Locoregional tissue transfer is frequently employed to treat large, complex deformities of the face.[8,57,58] Reconstruction of defects involving the cutaneous portion of the upper lip, also known as the ergotrid, is challenging due to the risk of distorting the philtral columns and adjacent structures.[50,59] Small rotational flaps, such as the ergotrid flap, may be used to correct these defects while preserving the natural structure of surrounding anatomy should linear closure be contraindicated.[59] Similar to defects of the ergotrid, reconstruction of large defects of the cheek is complicated by its proximity to the lip, nose, and eye.[53] Large rotational flaps, such as the cervicofacial flap, allow the surgeon to mimic the color and texture of tissue surrounding the defect while minimizing the risk of distorting said structures (Fig. 4).[53]

Fig. 4.

Patient with a large, circumferential defect of the infraorbital cheek following excision of her malignancy (A). The defect was reconstructed utilizing a cervicofacial flap (B). Patient 3 weeks postoperatively without signs of ectropion or lip retraction (C). Patient 1 year postoperatively with minimal scarring (D).

Regional flaps, such as the paramedian forehead flap, are frequently employed to reconstruct the nose (Fig. 5).[56,60] This interpolated flap, along with cartilage grafting, is used to provide coverage, lining, and support to the reconstructed nose in a 2-stage procedure.
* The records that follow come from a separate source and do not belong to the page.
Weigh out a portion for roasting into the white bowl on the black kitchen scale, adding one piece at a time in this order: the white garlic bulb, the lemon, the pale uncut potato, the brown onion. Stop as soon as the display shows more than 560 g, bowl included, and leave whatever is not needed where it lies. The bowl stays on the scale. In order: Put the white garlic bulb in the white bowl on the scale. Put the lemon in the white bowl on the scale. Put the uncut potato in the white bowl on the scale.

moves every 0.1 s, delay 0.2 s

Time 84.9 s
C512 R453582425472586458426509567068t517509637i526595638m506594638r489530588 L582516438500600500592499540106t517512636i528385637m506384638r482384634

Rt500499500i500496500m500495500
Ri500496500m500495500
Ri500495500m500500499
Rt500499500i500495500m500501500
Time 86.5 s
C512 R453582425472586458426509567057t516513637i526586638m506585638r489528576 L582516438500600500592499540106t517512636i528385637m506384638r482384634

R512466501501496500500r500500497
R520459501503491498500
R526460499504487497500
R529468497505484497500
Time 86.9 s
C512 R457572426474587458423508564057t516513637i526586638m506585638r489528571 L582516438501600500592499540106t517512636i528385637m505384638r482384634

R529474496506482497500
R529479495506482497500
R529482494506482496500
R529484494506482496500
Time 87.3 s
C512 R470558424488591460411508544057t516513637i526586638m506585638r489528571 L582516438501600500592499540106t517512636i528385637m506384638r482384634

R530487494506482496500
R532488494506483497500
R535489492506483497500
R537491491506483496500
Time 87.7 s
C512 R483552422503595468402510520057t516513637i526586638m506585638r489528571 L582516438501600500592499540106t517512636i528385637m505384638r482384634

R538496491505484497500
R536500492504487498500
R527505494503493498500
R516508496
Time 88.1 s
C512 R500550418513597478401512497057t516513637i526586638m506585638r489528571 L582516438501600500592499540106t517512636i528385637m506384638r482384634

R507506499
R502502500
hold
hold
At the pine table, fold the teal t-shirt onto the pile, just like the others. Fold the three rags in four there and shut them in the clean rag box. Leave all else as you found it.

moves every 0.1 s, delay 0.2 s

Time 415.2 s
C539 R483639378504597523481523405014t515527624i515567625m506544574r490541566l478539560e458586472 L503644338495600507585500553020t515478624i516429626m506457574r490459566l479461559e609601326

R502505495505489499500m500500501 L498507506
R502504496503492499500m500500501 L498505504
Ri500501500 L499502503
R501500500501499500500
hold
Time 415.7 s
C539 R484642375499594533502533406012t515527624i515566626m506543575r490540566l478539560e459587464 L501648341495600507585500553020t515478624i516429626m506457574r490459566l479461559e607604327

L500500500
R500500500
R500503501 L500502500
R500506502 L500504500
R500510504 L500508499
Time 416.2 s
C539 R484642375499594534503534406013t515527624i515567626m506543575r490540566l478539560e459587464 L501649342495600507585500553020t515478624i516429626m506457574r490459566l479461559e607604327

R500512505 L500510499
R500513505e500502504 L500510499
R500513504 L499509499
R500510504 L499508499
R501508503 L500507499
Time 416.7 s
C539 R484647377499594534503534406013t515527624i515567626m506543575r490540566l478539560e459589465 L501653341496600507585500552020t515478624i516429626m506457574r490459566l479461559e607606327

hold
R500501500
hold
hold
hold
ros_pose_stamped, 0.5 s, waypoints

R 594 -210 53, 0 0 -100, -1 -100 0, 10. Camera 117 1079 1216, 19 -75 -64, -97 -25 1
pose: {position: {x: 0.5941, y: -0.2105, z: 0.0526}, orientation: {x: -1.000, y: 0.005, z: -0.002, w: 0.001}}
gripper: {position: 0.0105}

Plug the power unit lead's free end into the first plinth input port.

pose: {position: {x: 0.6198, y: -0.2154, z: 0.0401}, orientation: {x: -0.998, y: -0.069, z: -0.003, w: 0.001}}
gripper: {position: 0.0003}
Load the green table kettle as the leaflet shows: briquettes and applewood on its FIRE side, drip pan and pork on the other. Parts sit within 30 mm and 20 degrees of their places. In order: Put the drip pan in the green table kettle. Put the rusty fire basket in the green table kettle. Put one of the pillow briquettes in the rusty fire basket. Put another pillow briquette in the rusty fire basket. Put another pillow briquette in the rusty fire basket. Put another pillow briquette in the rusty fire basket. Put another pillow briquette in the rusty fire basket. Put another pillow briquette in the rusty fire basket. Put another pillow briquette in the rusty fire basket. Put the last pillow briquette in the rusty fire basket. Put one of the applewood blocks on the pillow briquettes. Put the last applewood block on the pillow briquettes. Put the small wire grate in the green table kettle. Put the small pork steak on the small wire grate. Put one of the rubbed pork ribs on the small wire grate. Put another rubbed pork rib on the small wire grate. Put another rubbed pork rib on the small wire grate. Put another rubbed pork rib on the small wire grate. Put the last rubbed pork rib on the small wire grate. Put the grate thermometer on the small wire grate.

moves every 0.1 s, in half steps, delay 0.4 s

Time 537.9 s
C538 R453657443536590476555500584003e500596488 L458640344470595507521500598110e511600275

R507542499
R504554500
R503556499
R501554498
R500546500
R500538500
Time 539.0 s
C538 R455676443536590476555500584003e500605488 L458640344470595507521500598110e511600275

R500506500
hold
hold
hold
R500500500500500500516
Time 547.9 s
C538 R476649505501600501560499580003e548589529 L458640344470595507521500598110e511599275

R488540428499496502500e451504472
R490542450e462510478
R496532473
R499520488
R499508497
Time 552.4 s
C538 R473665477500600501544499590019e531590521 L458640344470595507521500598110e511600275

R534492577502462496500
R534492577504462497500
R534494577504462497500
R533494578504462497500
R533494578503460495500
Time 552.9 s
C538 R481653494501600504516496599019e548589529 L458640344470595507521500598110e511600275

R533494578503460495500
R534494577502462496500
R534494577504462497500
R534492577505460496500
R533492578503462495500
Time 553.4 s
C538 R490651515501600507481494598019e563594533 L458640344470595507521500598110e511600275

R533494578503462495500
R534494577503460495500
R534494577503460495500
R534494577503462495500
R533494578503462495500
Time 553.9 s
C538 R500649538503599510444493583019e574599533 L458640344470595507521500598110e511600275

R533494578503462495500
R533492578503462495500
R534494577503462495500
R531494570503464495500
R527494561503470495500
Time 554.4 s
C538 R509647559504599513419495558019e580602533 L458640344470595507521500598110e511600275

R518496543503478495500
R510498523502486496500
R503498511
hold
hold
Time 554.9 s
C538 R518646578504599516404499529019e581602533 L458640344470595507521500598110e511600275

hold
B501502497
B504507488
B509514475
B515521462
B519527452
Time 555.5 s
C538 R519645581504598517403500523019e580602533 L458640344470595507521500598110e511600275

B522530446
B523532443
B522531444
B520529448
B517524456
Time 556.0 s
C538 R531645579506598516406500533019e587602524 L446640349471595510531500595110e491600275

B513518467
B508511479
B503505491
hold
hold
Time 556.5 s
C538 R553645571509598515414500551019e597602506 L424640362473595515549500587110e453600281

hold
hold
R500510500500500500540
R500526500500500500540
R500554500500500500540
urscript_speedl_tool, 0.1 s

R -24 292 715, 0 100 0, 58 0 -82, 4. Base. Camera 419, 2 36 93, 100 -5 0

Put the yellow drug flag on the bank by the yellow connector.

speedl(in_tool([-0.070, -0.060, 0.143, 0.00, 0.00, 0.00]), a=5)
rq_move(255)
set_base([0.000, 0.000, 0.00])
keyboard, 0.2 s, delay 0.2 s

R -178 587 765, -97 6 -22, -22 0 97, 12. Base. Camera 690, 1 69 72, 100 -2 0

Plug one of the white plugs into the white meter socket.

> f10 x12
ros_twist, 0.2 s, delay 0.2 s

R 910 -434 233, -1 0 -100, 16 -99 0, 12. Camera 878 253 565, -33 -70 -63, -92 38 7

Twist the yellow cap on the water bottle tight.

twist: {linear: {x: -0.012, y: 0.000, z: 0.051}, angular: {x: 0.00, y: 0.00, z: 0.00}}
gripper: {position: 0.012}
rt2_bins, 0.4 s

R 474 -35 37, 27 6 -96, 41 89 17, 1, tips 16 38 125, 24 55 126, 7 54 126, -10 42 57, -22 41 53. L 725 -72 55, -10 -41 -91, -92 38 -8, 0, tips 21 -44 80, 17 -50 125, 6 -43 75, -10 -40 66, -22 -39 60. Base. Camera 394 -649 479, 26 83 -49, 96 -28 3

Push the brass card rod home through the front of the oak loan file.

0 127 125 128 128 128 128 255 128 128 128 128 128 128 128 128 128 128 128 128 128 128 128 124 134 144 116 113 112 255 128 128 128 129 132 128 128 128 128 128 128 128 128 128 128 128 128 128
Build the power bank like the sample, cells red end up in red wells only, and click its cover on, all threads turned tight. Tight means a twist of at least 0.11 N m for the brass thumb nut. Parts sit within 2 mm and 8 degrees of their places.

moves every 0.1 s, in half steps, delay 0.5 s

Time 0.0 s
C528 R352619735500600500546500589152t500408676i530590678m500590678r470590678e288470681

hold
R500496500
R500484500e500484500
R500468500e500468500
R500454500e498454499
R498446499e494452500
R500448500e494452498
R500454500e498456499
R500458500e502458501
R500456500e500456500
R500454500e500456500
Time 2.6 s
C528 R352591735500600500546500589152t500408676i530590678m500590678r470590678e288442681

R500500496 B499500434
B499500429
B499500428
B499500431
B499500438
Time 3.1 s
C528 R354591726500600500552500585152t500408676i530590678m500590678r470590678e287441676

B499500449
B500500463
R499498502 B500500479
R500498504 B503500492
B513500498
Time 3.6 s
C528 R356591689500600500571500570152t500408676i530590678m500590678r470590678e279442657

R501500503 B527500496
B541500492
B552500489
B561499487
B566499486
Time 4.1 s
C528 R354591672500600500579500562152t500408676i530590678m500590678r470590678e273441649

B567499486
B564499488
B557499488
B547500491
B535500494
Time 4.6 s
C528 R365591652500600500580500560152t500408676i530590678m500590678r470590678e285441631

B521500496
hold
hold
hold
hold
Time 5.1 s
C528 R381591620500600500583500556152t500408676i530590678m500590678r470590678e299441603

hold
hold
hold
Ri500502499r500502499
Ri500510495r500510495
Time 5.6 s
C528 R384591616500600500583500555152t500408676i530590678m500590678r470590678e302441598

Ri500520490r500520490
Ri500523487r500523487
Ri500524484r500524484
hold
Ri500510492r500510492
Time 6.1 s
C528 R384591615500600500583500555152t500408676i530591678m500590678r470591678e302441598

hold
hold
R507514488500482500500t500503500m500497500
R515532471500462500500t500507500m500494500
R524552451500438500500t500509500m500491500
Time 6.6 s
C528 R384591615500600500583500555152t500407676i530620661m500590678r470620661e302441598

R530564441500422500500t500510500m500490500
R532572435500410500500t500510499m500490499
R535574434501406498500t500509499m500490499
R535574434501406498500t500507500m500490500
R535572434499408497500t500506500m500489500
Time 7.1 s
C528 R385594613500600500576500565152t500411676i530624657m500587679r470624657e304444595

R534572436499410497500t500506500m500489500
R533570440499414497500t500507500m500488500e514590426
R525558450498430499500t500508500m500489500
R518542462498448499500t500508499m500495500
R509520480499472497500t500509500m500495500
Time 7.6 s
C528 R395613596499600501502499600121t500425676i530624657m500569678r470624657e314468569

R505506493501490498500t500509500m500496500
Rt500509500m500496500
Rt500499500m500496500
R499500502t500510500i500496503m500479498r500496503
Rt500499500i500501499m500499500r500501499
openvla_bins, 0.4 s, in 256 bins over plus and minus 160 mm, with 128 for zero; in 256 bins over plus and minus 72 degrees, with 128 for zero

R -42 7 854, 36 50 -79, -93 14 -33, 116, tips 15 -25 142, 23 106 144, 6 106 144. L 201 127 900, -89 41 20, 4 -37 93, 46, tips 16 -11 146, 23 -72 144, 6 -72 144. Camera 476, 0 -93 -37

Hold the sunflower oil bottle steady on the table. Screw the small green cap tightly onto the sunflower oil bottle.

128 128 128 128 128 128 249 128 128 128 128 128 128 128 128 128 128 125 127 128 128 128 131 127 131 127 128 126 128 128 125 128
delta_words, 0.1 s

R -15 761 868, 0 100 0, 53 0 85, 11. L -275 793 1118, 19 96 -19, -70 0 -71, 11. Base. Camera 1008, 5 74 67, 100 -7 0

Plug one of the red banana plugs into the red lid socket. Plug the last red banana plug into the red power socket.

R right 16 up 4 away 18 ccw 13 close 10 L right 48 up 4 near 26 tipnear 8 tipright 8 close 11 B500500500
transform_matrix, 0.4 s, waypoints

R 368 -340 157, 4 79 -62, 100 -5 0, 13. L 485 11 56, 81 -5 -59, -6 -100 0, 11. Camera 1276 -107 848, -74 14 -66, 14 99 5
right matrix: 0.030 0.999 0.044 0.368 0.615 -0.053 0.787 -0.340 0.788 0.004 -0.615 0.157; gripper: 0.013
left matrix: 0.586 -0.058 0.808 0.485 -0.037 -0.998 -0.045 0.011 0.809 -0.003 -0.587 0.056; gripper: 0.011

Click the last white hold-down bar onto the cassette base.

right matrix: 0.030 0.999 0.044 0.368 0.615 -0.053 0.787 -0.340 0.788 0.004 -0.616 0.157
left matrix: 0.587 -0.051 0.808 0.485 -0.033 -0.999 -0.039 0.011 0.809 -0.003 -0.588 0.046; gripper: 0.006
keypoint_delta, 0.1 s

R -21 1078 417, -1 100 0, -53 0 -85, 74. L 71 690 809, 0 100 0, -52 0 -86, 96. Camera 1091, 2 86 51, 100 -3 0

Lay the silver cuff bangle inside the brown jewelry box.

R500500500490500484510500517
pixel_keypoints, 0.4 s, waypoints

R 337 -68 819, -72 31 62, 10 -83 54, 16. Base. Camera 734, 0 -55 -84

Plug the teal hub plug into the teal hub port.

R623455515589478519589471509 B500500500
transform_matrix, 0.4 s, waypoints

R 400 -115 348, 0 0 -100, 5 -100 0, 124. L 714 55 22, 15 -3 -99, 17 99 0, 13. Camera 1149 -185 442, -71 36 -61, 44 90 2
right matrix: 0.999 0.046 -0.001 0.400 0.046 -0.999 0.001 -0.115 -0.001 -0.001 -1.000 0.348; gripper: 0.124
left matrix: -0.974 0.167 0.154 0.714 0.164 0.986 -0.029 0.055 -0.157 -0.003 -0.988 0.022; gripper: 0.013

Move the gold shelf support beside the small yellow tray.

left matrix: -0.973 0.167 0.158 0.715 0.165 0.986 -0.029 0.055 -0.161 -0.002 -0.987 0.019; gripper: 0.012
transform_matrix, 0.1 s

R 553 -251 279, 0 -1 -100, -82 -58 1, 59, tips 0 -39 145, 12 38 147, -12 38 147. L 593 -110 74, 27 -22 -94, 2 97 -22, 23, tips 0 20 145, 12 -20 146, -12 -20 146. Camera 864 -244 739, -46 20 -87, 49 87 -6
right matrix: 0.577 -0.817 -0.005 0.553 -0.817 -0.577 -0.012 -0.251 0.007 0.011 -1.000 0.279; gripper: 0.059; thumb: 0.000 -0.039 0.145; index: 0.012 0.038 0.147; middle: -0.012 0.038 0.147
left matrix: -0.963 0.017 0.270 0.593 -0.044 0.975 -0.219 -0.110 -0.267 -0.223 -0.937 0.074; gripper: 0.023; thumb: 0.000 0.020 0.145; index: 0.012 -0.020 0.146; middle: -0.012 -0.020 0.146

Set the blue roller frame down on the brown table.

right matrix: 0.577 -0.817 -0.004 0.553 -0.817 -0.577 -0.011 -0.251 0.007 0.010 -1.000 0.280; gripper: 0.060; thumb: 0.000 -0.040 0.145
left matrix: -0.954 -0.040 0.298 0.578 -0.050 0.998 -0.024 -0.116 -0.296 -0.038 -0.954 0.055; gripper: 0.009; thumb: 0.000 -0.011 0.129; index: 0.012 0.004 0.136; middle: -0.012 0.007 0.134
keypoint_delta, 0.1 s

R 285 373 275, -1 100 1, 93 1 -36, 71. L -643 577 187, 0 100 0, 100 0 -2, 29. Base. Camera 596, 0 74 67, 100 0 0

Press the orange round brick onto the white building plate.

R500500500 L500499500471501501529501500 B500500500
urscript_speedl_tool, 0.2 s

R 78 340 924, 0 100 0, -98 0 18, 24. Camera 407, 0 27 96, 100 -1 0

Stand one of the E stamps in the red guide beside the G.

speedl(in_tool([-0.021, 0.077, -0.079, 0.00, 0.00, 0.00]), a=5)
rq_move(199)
This procedure is considered to be the gold standard treatment for complex nasal reconstruction because it produces excellent aesthetic outcomes with minimal donor site morbidity.[60] In addition to its efficacy, this procedure has demonstrated complication rates as low as 4%, making it a reliable and safe reconstructive modality.[60]

Fig. 5.

Patient with a full-thickness defect of the nasal ala following excision of a nonmelanoma skin cancer (A). Inset of the paramedian forehead flap into the alar defect (B). Patient 3 weeks post-operatively following inset of the flap (C). Patient 3 months postoperatively following flap division and inset (D).

CONCLUSIONS

The annual rise in incident non-melanoma skin cancer necessitates that plastic surgeons become more familiar with the diagnosis, management, and prevention of these malignancies. In the absence of Mohs micrographic surgery, surgical excision is the gold-standard treatment for non-melanoma skin cancers. Despite this, there are a multitude of available treatment modalities that may be more desirable in certain circumstances. Reconstruction of the face is highly complex; however, techniques lower on the reconstructive ladder, such as linear closure, should not be overlooked because they can produce excellent aesthetic results with minimal morbidity. The prevention of malignancy is best done by educating patients about modifiable risk factors and treating precancerous lesions.